To configure a ModelsLab model as your summarizer:
# In the TUI wizard, when prompted for summarizer API:
# Endpoint: https://modelslab.com/api/v6/llm/chat/completions
# Model: meta-llama/llama-3.3-70b-instruct (fast, good at summarization)
# Alternative: Qwen/Qwen2.5-32b-instruct (stronger reasoning)
# API key: your ModelsLab API key (docs.modelslab.com)
Llama 3.3 70B is the practical default here. It produces tight, accurate summaries of code conversations and runs significantly cheaper per token than Claude Sonnet. Since compaction summaries are a defined task with clear output expectations (not open-ended generation), a strong 70B model is sufficient for most projects.
Running Context Gateway With Claude Code
Once configured, start the proxy before opening Claude Code:
# Start Context Gateway proxy
context-gateway start
# In a separate terminal, open Claude Code
claude code
Context Gateway intercepts at the API layer — Claude Code doesn't know it's there, and you don't change anything about how you work. The only visible difference: /compact is instant.
To verify it's working, check the log:
tail -f logs/history_compaction.jsonl
Each compaction event writes a JSON line with timestamp, token counts before/after, and the model used for summarization.
Setting the Threshold for Your Workflow
The 75% default works for most workflows, but there are cases where you'd tune it:
| Workflow | Recommended Threshold | Reason |
|---|---|---|
| Interactive development | 75% (default) | Leaves headroom for manual work after compaction fires |
| Overnight autonomous runs | 60% | More aggressive — reduces risk of hitting limit mid-task |
| Short sessions (<2h) | 85% | Fewer compactions for shorter contexts |
| Very large files (>50K tokens/file) | 60% | File reads spike context fast; pre-compute early |
What It Doesn't Fix
Context Gateway is good at eliminating the wait, but it doesn't expand the context window.
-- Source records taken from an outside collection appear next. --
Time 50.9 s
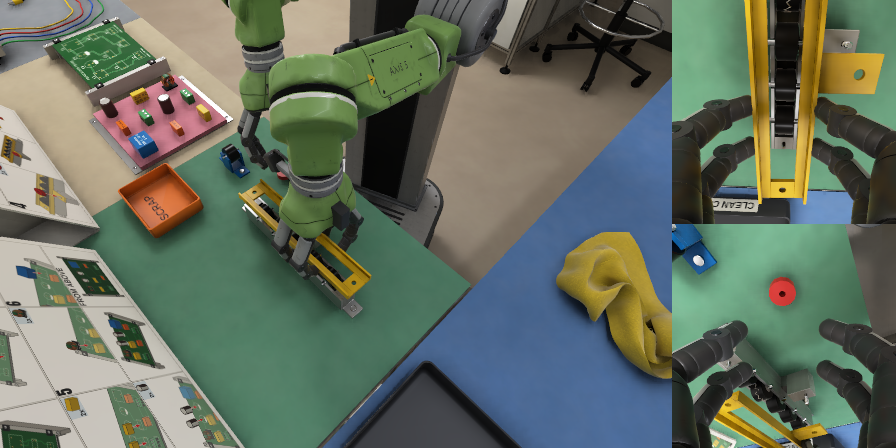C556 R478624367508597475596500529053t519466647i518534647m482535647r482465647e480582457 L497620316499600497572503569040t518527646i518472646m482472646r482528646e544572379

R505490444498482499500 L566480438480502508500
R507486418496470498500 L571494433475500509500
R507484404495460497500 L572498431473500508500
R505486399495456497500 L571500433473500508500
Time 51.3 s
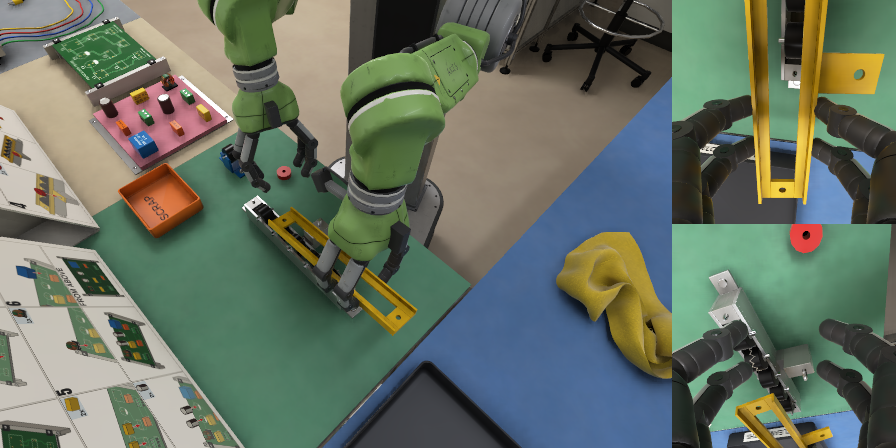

If you're working on a codebase so large that even the compressed summary exceeds available context, you'll need a different approach:
- Retrieval-augmented context: Use
CLAUDE.mdwith explicit pointers to relevant files so Claude doesn't need to hold everything in context - Per-feature branches: Isolate large changes to smaller branches so sessions stay shorter
- MCP file references: Route large file reads through MCP tools that return targeted excerpts instead of full file content
For most developers, those situations are edge cases. The typical Claude Code bottleneck is the compaction wait, and Context Gateway eliminates it.
The Bigger Picture: API Layer Optimization
Context Gateway is one of several tools emerging in the "AI agent infrastructure" layer — proxies, caches, and routers that sit between coding agents and LLM APIs to reduce cost and latency without changing agent behavior.
This pattern matters for teams running AI agents at scale:
- Background summarization with a cheap model cuts per-session cost
- Caching repeated tool outputs reduces redundant API calls
- Routing different task types to different models (cheap for boilerplate, strong for architecture) compounds the savings
ModelsLab's LLM API is designed to fit into exactly these patterns — OpenAI-compatible endpoint, access to 100+ models under one API key, pay-as-you-go so you're not paying subscription minimums for background jobs. Full documentation at docs.modelslab.com.
If you're running Claude Code on a team or running autonomous overnight tasks, Context Gateway is worth the 5-minute setup.